What King Charles and Camilla really did in 2023. First, Glasto!

The King and Queen have absolutely smashed their first year on the throne. Not only did rock’n’roll Charles crowdsurf at Glastonbury, he also belted out a pop banger with Queen C at Eurovision, wore rainbow sequins to Pride and went on a sexy holibobs to Hydra. It truly is the modernisation of the monarchy.

Or at least it is in the eyes of Hey Reilly, the anonymous Scottish artist who uses AI to create spoof images of our Royal Highnesses in wildly improbable scenarios. Online he has created a fantasy world for Charles and Camilla, or #CamCha as he calls them on Instagram, where he posts his digital artworks. Reilly’s King Charles often resembles a dapper bon vivant with a Seventies porn king aesthetic. “It suits him, right?!” Reilly enthuses. “The King is a very stylish man, we know this already. I’m just playing with our British sense of reverence — and the lack of it.”

Stealing the show at Paris Fashion Week

On other days the King and Queen are couture royalty, being snapped for their experimental street style at the shows in London, Paris and Milan. Charles is at turns a punk in head-to-toe leather with treacherous spikes and an avant-garde influencer who looks totally relaxed in an inflatable silver jumpsuit. “I love the ultimate silliness of ultra-high fashion on the royals. It just works. It’s the high-low, the mock serious, the punch-down of formality.”

Charles models hippy hair. “The whole human race has a hair obsession,” Reilly says

Reilly’s first post of the year was an image of Prince Harry’s memoir Spare, though his version features Harry with a giant ginger bouffant. Naturally the book was renamed Hair (“the uncut version”). Charles has also been depicted with a variety of extreme dos, including the long scraggly hair of a tree hugger and the luscious locks of a wizened old Game of Thrones character. “The whole human race has a hair obsession,” Reilly says. “It tickles our deep, collective monkey brain seeing unexpected hair. It’s like the magic of wigs. Ask a drag queen!”

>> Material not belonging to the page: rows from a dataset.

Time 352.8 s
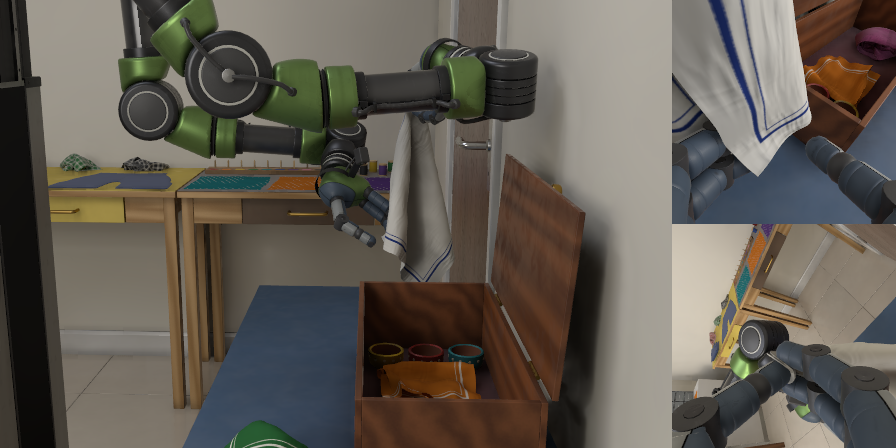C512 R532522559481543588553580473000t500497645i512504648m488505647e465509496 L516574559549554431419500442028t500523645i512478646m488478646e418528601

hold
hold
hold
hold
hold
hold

Does he ever worry about ruffling royal feathers? “I’ve always wondered about getting a cease and desist but honestly, my work comes from a place of joy and is never intended to harm. They can take a bit of playful satire. I reckon they like it.

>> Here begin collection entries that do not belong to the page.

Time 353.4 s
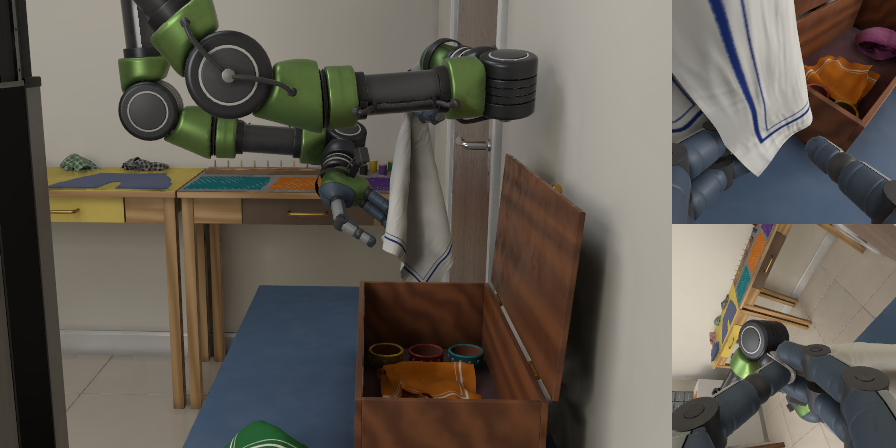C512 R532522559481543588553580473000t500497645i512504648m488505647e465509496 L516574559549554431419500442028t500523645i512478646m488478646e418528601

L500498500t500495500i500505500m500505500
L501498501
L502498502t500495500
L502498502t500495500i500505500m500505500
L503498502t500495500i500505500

The King giving it large on holiday

“Anyway, I recently had an email with the big Royal Warrant on it and it really scared me at first. I thought ‘Yikes! Here we go. Off with his head!’ But it was the Royal Collection Trust and they asked if they could have a print of one of my images of the Queen, to go into the collection. I’m so chuffed!”

The King’s had a busy year in Reillyworld. After his fabulous Liberace-esque coronation party, he and the Queen wore matching silver leather to perform at Eurovision (“even trying to compete with that epic mess of silliness is a challenge”) and went on holiday to Hydra where he was photographed in a floral shorts suit. Why Hydra? “Because I went to Hydra for my holibobs this year! It’s quite low-key bouji there, you know? Quite yachty, quite rich. There was an arts festival on when we went, loads of influencers draped around making TikToks, so it was natural to put [King Charles] there.” And although the King rocked out at Glastonbury, Reilly says he’d rather go to the festival with Meghan and Kate together. “I liberate an alternative storyline for them and maybe Glasto is exactly the kind of place it could happen.”

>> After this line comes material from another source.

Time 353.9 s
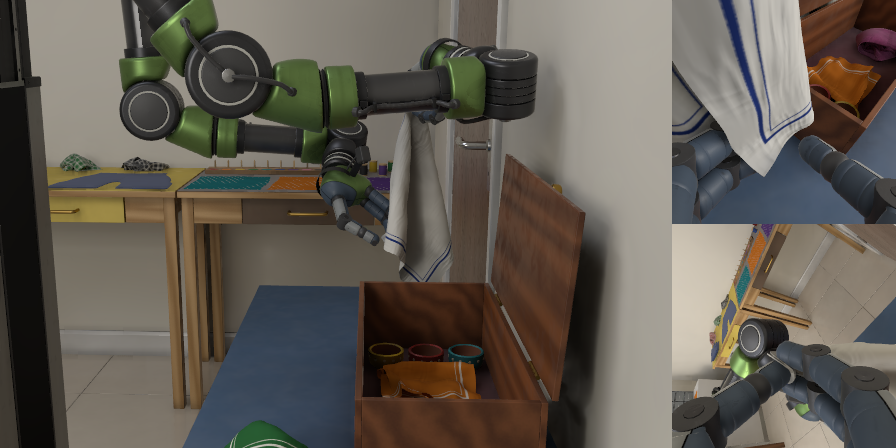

“The King is a very stylish man, we know this already. I’m just playing with our British sense of reverence — and the lack of it”

Reilly uses AI image generators to create this alt world for the royals. He writes text prompts such as “King Charles outside a British pub dressed as Superman holding a pint and a 75th-birthday cake” into an online AI image-maker and sees what it comes up with. The aim is to humanise the “big scary power of AI by adding art and humour”.

Queen Camilla on holiday. “It’s like when it gets messy at the Christmas party and the bosses start dancing,” Reilly says

And there is something uniquely funny about seeing a royal surrendering to wild abandon. Often Reilly’s images show them deliriously happy and in the midst of a goofy dance move. “It’s like when it gets messy at the Christmas party and the bosses start dancing. It’s that chaotic energy, then the snap and release,” Reilly says. “We all know that feeling. We all love that, right?”